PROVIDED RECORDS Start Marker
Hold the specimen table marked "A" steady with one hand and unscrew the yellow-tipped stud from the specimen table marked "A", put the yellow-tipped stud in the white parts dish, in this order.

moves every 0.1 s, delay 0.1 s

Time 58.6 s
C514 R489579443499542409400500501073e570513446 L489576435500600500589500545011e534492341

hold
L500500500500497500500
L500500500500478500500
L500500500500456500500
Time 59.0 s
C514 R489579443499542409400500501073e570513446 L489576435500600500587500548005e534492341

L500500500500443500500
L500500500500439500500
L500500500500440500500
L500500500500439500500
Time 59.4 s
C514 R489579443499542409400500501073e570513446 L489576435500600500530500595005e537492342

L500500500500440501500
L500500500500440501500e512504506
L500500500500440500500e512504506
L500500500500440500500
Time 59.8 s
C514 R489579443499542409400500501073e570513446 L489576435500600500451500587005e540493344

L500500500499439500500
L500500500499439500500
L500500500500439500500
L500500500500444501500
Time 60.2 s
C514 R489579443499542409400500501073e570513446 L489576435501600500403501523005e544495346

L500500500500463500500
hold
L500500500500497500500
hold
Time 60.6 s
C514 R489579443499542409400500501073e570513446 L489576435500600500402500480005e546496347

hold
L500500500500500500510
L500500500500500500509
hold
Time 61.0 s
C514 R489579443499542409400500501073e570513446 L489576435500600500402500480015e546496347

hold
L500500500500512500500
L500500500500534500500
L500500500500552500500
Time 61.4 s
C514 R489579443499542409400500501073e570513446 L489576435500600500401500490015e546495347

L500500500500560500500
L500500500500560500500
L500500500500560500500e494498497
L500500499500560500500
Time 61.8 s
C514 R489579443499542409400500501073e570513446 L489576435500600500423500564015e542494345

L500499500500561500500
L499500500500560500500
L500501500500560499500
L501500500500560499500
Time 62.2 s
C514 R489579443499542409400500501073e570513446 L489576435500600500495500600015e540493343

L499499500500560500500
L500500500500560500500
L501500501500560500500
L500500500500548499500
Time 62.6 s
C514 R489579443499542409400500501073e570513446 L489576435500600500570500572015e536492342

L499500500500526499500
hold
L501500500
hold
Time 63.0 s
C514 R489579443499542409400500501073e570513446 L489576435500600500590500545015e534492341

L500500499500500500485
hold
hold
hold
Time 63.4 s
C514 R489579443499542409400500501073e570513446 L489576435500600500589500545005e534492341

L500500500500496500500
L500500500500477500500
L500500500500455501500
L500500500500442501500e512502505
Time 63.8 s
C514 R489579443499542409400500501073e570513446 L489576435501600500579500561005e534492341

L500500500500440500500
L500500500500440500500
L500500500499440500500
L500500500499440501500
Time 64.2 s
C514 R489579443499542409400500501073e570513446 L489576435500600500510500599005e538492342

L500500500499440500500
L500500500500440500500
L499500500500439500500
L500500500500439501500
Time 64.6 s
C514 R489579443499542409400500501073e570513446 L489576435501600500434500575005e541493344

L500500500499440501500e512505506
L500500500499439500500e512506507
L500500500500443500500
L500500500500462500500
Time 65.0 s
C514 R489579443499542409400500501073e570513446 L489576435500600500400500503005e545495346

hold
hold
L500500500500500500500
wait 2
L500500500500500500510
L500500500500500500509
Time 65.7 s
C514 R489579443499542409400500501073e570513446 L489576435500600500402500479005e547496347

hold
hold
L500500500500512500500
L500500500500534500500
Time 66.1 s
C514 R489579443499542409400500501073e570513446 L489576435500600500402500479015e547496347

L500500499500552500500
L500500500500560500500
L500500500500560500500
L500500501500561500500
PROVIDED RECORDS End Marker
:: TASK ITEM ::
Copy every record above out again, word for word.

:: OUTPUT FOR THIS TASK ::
Hold the specimen table marked "A" steady with one hand and unscrew the yellow-tipped stud from the specimen table marked "A", put the yellow-tipped stud in the white parts dish, in this order.

moves every 0.1 s, delay 0.1 s

Time 58.6 s
C514 R489579443499542409400500501073e570513446 L489576435500600500589500545011e534492341

hold
L500500500500497500500
L500500500500478500500
L500500500500456500500
Time 59.0 s
C514 R489579443499542409400500501073e570513446 L489576435500600500587500548005e534492341

L500500500500443500500
L500500500500439500500
L500500500500440500500
L500500500500439500500
Time 59.4 s
C514 R489579443499542409400500501073e570513446 L489576435500600500530500595005e537492342

L500500500500440501500
L500500500500440501500e512504506
L500500500500440500500e512504506
L500500500500440500500
Time 59.8 s
C514 R489579443499542409400500501073e570513446 L489576435500600500451500587005e540493344

L500500500499439500500
L500500500499439500500
L500500500500439500500
L500500500500444501500
Time 60.2 s
C514 R489579443499542409400500501073e570513446 L489576435501600500403501523005e544495346

L500500500500463500500
hold
L500500500500497500500
hold
Time 60.6 s
C514 R489579443499542409400500501073e570513446 L489576435500600500402500480005e546496347

hold
L500500500500500500510
L500500500500500500509
hold
Time 61.0 s
C514 R489579443499542409400500501073e570513446 L489576435500600500402500480015e546496347

hold
L500500500500512500500
L500500500500534500500
L500500500500552500500
Time 61.4 s
C514 R489579443499542409400500501073e570513446 L489576435500600500401500490015e546495347

L500500500500560500500
L500500500500560500500
L500500500500560500500e494498497
L500500499500560500500
Time 61.8 s
C514 R489579443499542409400500501073e570513446 L489576435500600500423500564015e542494345

L500499500500561500500
L499500500500560500500
L500501500500560499500
L501500500500560499500
Time 62.2 s
C514 R489579443499542409400500501073e570513446 L489576435500600500495500600015e540493343

L499499500500560500500
L500500500500560500500
L501500501500560500500
L500500500500548499500
Time 62.6 s
C514 R489579443499542409400500501073e570513446 L489576435500600500570500572015e536492342

L499500500500526499500
hold
L501500500
hold
Time 63.0 s
C514 R489579443499542409400500501073e570513446 L489576435500600500590500545015e534492341

L500500499500500500485
hold
hold
hold
Time 63.4 s
C514 R489579443499542409400500501073e570513446 L489576435500600500589500545005e534492341

L500500500500496500500
L500500500500477500500
L500500500500455501500
L500500500500442501500e512502505
Time 63.8 s
C514 R489579443499542409400500501073e570513446 L489576435501600500579500561005e534492341

L500500500500440500500
L500500500500440500500
L500500500499440500500
L500500500499440501500
Time 64.2 s
C514 R489579443499542409400500501073e570513446 L489576435500600500510500599005e538492342

L500500500499440500500
L500500500500440500500
L499500500500439500500
L500500500500439501500
Time 64.6 s
C514 R489579443499542409400500501073e570513446 L489576435501600500434500575005e541493344

L500500500499440501500e512505506
L500500500499439500500e512506507
L500500500500443500500
L500500500500462500500
Time 65.0 s
C514 R489579443499542409400500501073e570513446 L489576435500600500400500503005e545495346

hold
hold
L500500500500500500500
wait 2
L500500500500500500510
L500500500500500500509
Time 65.7 s
C514 R489579443499542409400500501073e570513446 L489576435500600500402500479005e547496347

hold
hold
L500500500500512500500
L500500500500534500500
Time 66.1 s
C514 R489579443499542409400500501073e570513446 L489576435500600500402500479015e547496347

L500500499500552500500
L500500500500560500500
L500500500500560500500
L500500501500561500500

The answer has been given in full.